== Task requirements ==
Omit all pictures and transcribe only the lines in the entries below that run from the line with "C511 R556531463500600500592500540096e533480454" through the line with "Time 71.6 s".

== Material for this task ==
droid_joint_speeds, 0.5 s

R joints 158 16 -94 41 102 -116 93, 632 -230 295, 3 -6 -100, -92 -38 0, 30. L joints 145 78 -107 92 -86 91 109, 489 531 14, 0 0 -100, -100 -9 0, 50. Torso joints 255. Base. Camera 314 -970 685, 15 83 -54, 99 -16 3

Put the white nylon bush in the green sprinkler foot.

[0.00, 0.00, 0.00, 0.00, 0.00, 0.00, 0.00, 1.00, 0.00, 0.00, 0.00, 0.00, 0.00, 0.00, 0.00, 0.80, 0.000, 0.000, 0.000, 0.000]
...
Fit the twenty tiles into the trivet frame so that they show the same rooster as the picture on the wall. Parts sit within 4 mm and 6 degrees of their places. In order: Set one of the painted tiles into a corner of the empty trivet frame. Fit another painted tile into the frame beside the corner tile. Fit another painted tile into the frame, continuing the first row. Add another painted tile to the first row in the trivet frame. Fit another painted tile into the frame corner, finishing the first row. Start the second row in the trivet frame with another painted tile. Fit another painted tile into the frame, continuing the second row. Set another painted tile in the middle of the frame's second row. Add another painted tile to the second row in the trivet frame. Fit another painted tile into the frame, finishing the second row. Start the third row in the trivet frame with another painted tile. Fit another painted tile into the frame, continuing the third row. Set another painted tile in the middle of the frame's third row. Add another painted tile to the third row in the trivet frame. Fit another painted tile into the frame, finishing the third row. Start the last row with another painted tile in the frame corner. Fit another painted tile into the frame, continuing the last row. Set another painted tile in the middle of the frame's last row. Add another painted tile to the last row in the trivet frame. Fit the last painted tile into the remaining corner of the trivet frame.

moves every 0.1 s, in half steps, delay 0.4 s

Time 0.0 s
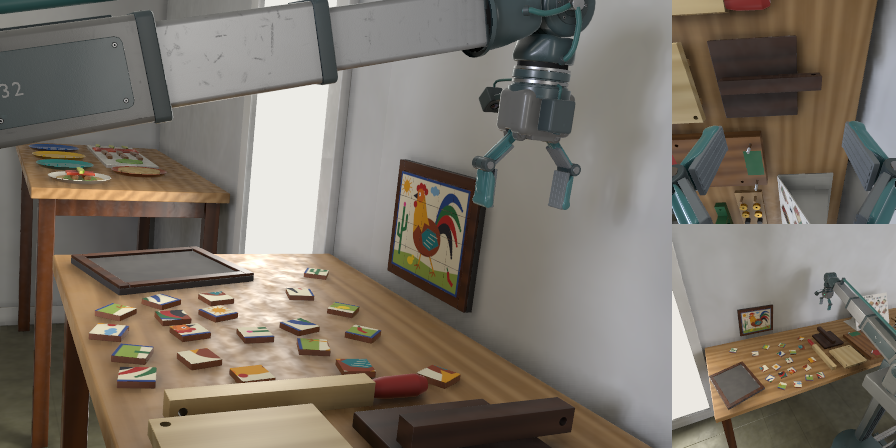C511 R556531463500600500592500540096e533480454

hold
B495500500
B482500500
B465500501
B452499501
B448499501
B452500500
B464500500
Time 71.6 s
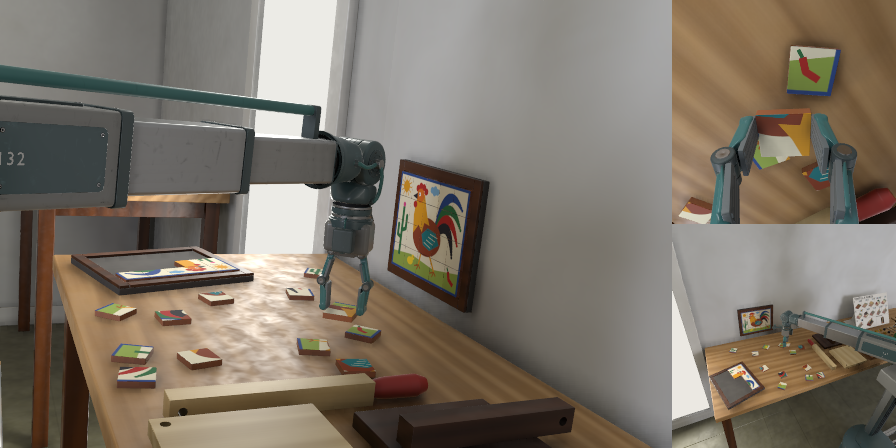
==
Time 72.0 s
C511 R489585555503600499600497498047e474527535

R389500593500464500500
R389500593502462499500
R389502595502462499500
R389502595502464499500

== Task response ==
C511 R556531463500600500592500540096e533480454

hold
B495500500
B482500500
B465500501
B452499501
B448499501
B452500500
B464500500
Time 71.6 s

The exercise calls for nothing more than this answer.